Franken's Senate Career Begins, Ends in Spotlight

December 07, 2017 06:26 PM

In what may end up being his last speech on the Senate floor, Sen. Al Franken acknowledged Thursday the slim margin that launched his political career nearly a decade ago.

"I won my first election by 312 votes," Franken said about his 2008 recount victory over Republican Norm Coleman. "It could have gone either way."


More than eight years later, Franken's career ended the same it started – with him in the spotlight.

RELATED: Franken Resigns: Feels Work as Senator has 'Improved People's Lives'

Franken announced his resignation amid a growing list of sexual harassment allegations and mounting pressure from his congressional colleagues to step down.

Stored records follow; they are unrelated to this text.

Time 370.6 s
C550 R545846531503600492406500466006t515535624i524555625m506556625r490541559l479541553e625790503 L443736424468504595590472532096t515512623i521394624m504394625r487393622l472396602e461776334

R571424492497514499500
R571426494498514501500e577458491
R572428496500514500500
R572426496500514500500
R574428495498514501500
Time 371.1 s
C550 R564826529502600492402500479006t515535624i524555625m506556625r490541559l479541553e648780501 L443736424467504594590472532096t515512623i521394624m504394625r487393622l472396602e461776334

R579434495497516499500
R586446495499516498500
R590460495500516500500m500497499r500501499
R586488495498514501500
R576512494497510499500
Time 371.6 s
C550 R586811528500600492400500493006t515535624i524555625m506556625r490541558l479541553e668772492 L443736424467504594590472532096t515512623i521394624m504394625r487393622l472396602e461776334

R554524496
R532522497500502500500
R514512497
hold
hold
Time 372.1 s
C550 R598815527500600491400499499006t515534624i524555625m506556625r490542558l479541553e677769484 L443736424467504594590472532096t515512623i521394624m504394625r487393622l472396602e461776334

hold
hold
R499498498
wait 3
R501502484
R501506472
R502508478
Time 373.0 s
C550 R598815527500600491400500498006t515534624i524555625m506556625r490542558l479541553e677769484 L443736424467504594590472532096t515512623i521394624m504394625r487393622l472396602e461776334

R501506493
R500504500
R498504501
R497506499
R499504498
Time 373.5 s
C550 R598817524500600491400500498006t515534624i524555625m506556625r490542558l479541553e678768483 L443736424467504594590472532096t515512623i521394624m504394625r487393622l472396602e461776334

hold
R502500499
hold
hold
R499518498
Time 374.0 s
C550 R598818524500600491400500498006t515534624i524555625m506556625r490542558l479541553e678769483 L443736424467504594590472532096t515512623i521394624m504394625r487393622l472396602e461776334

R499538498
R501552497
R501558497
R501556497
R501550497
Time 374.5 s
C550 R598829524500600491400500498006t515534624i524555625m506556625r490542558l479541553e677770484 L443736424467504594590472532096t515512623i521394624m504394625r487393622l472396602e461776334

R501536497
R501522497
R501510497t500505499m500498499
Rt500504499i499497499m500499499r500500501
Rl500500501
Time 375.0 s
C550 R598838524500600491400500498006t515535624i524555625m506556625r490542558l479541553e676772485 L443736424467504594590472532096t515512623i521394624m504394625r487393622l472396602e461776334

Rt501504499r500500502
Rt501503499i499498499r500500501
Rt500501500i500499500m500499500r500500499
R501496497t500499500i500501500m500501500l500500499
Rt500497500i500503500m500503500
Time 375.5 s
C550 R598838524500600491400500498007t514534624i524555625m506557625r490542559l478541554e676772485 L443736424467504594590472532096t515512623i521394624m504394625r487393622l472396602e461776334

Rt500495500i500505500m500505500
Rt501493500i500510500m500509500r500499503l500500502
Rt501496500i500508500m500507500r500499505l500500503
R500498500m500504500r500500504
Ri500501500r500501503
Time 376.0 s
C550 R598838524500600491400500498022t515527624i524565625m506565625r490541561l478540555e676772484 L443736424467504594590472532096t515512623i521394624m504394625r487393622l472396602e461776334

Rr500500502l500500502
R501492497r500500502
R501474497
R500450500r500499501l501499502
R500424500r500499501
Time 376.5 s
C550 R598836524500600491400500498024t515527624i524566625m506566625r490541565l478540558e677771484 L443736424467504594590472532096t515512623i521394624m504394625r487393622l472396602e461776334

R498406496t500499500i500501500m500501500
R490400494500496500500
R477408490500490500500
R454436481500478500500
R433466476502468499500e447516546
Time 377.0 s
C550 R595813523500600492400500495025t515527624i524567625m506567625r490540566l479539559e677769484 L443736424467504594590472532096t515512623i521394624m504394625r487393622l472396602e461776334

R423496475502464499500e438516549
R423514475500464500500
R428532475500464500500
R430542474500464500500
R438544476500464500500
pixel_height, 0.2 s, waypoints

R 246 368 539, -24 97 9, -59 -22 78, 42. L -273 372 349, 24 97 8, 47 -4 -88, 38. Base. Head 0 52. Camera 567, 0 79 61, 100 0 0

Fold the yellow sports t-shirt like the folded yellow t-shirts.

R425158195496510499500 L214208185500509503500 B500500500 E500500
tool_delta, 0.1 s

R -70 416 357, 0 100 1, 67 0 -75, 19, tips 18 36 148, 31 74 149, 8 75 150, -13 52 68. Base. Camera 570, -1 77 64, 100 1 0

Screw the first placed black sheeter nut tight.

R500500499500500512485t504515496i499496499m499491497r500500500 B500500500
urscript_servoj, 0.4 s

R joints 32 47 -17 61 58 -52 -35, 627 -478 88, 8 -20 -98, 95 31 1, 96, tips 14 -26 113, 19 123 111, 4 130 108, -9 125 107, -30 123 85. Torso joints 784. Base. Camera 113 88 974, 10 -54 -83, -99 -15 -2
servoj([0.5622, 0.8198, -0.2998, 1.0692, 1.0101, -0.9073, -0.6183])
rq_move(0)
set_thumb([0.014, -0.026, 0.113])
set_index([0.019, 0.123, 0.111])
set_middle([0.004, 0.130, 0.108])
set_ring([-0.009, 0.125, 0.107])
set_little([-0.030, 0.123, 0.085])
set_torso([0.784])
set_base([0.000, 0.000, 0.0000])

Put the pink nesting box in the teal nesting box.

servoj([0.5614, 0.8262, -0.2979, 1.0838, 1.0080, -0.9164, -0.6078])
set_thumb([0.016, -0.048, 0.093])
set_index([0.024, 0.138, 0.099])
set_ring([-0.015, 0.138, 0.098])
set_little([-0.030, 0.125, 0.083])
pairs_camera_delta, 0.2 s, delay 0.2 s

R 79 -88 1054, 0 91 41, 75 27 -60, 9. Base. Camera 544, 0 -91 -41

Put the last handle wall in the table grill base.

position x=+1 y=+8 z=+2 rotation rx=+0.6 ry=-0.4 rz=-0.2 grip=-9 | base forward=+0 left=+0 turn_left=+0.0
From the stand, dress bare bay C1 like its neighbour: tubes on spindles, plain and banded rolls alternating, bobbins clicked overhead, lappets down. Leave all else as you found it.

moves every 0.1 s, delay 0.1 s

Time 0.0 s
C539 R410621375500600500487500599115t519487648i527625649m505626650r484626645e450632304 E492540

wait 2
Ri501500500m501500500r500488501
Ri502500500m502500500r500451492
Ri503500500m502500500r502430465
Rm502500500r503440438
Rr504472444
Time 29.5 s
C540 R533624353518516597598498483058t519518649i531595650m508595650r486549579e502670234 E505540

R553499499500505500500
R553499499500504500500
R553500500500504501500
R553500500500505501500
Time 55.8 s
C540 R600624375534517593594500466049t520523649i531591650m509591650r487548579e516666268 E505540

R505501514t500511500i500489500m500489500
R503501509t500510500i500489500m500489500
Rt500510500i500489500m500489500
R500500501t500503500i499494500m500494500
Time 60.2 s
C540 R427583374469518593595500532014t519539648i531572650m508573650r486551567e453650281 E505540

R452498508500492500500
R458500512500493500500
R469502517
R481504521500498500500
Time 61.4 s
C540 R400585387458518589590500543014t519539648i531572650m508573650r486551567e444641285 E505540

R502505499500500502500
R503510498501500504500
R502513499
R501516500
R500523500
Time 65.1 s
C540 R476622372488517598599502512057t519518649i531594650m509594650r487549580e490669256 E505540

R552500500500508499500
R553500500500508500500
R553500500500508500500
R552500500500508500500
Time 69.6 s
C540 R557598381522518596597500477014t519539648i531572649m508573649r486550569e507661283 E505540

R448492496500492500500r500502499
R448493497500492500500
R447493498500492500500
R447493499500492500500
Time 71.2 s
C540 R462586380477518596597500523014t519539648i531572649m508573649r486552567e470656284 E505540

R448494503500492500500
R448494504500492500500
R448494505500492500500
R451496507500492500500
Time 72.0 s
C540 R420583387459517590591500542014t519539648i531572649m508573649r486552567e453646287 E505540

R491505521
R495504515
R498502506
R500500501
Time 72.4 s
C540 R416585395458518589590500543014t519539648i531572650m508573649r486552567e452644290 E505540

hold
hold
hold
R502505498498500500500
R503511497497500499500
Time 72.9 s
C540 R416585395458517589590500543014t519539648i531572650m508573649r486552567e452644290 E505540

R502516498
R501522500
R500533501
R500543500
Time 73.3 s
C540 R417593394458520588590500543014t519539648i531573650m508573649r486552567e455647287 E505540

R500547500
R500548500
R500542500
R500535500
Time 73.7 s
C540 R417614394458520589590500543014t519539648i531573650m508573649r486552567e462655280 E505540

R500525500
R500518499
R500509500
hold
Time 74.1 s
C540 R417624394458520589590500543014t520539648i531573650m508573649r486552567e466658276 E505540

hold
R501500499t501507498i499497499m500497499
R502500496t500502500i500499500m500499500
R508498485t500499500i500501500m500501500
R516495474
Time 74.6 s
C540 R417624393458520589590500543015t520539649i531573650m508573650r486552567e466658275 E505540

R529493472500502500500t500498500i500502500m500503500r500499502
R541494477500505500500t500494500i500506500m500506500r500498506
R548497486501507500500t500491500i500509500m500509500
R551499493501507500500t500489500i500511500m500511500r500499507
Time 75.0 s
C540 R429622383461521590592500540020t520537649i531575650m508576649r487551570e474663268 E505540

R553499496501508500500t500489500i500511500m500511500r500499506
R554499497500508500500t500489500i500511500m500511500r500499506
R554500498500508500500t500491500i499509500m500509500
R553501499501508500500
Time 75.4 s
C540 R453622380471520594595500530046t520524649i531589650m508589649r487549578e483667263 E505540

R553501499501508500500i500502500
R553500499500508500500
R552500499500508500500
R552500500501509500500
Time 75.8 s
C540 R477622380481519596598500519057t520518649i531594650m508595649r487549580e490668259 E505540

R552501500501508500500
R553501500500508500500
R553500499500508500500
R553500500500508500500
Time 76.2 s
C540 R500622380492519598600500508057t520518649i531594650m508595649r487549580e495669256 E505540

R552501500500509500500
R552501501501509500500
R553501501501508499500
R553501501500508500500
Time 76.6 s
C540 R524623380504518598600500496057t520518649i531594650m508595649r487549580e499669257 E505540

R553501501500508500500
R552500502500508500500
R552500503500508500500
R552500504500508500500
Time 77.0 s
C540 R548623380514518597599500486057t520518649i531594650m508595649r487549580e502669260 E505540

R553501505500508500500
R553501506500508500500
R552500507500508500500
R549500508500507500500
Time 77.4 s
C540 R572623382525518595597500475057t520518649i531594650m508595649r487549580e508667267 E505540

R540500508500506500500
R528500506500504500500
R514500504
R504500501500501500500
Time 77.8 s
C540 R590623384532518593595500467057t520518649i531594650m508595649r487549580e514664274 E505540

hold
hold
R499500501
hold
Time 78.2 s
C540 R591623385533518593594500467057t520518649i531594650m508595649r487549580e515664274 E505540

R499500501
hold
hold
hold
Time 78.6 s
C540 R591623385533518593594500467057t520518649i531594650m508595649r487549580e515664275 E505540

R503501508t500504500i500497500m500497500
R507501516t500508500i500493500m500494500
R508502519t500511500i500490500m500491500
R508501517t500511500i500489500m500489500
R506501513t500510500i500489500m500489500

During his eight years in Washington, the junior senator from St. Louis Park earned a reputation as one of the most liberal members of congress.

He has often been credited – and blamed – for casting the deciding vote in the passage of the 2010 Affordable Care Act.

"That was the most consequential vote he cast during his entire senate career," said Steven Schier, an analyst and political science professor at Carleton College.

Franken sponsored more than 160 bills, according to the website GovTrack. but only three were enacted into law – including the Comprehensive Justice and Mental Health Act of 2015 that was intended to improve mental health treatment in criminal justice and veteran services.

Franken championed his legislative record during his resignation speech.

"I know the work I've been able to do has improved people's lives," he said.

In 2014, Franken enjoyed re-election in Minnesota even as democrats surrendered their Senate majority.

RELATED: Franken Battled Charges of Sexism from GOP During 2008 Campaign

The longtime comedian's voice grew louder during his second term, peaking this year as Franken became a fierce critic of President Donald Trump and his cabinet and agency nominees.

His pointed questioning of Attorney General Jeff Sessions played a role in Sessions' recusal from the ongoing investigation into Russia's meddling in the 2016 presidential election.

"I think he'll be remembered as a partisan warrior," Schier said, adding Franken will also be remembered for this photo, the sexual harassment allegations and his resignation while in office.

"That will be an important part of his legacy."